You are viewing a plain text version of this content. The canonical link for it is here.
Posted to issues-all@impala.apache.org by "Wenzhe Zhou (Jira)" <ji...@apache.org> on 2021/03/25 06:05:00 UTC

[jira] [Commented] (IMPALA-10607) TestDecimalOverflowExprs::test_ctas_exprs failed in S3 build

    [ https://issues.apache.org/jira/browse/IMPALA-10607?page=com.atlassian.jira.plugin.system.issuetabpanels:comment-tabpanel&focusedCommentId=17308405#comment-17308405 ] 

Wenzhe Zhou commented on IMPALA-10607:
--------------------------------------

When tried to read the table after CTAS failed, got following error "Query aborted:Parquet file s3a://impala-test-uswest2-1/test-warehouse/test_ctas_exprs_7304e515.db/overflowed_decimal_tbl_1/b74f0ce129189cf1-4c3c5bd600000000_1609291350_data.0.parq has an invalid file length: 4".  The query ended up with a corrupt table on S3 when the CTAS  finished with error. It seems the Parquet file is not finalized on S3 when the query was aborted. 

That sounds like a bug. It's low priority since the table isn't expected to have meaningful contents anyways.
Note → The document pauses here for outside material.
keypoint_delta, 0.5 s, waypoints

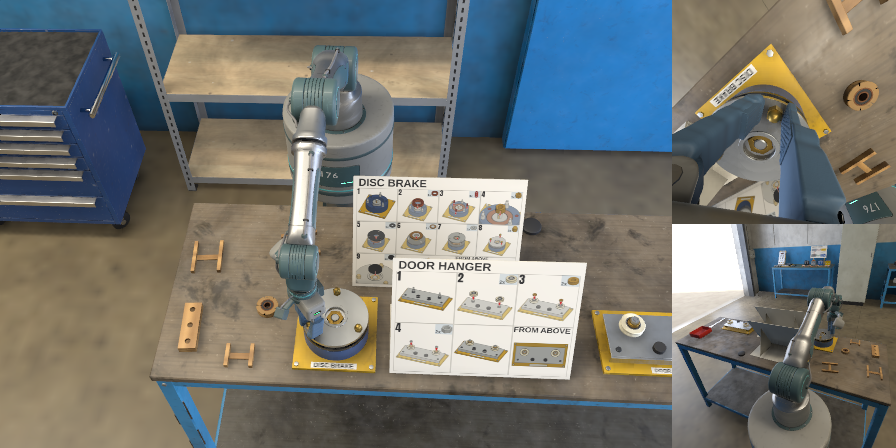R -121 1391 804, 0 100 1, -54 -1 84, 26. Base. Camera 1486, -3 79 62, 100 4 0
Before the patch for IMPALA-10564 was merged, CTAS with selection from other source table (for example, create table t11 as select id, cast(a*b*c as decimal (28,10)) from t10) fails when there is decimal overflow. Verified that we got same error on S3 when tried to access the table after CTAS failed. So this is NOT a new issue.

When HdfsParquetTableWriter::AppendRows() return an error,  HdfsTableSink::WriteRowsToPartition return error without calling 

HdfsTableSink::FinalizePartitionFile() so that HdfsParquetTableWriter::Finalize() is not called. This could cause data file corruption. It's tricky to fix the issue. If HdfsParquetTableWriter::Finalize() is called, NULL will be wrote to table. But we don't expect to insert into the table.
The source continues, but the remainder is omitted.